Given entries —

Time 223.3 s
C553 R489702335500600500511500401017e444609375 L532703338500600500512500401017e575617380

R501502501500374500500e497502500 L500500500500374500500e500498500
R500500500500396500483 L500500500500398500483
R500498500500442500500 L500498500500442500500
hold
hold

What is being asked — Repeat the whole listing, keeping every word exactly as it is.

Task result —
Time 223.3 s
C553 R489702335500600500511500401017e444609375 L532703338500600500512500401017e575617380

R501502501500374500500e497502500 L500500500500374500500e500498500
R500500500500396500483 L500500500500398500483
R500498500500442500500 L500498500500442500500
hold
hold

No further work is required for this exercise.